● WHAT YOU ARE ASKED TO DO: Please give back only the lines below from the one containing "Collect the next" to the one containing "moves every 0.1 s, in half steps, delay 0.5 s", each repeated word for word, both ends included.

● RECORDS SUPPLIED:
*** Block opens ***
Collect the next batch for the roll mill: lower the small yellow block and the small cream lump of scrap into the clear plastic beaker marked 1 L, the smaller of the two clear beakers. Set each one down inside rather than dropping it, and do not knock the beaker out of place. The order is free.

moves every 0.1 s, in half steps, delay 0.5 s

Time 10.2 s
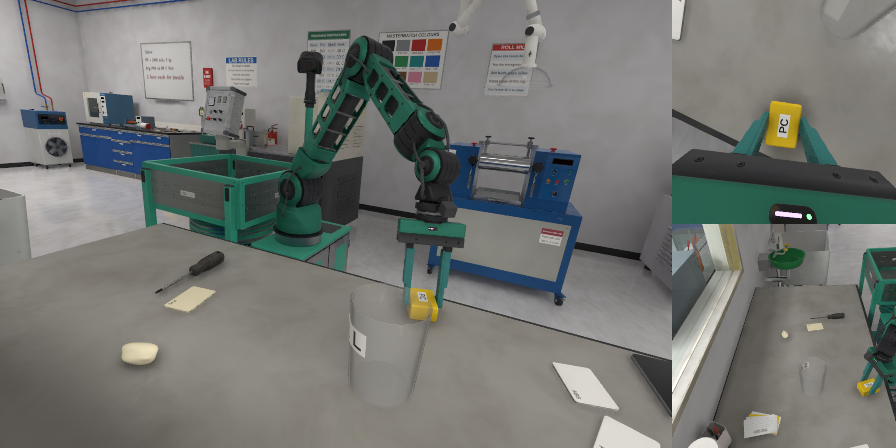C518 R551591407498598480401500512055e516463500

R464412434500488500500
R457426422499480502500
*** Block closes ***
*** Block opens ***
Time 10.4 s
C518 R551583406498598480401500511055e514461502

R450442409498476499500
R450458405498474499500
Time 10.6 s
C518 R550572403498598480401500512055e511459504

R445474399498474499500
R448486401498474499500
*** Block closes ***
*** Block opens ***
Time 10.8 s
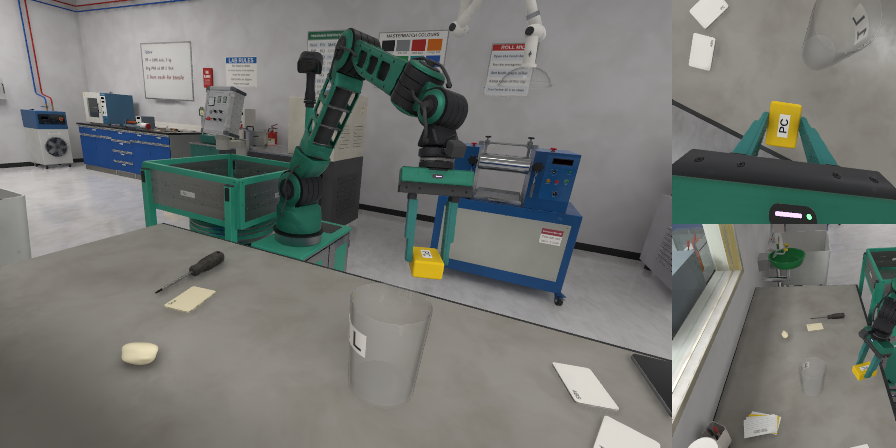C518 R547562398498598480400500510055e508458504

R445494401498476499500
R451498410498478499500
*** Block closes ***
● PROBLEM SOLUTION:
Collect the next batch for the roll mill: lower the small yellow block and the small cream lump of scrap into the clear plastic beaker marked 1 L, the smaller of the two clear beakers. Set each one down inside rather than dropping it, and do not knock the beaker out of place. The order is free.

moves every 0.1 s, in half steps, delay 0.5 s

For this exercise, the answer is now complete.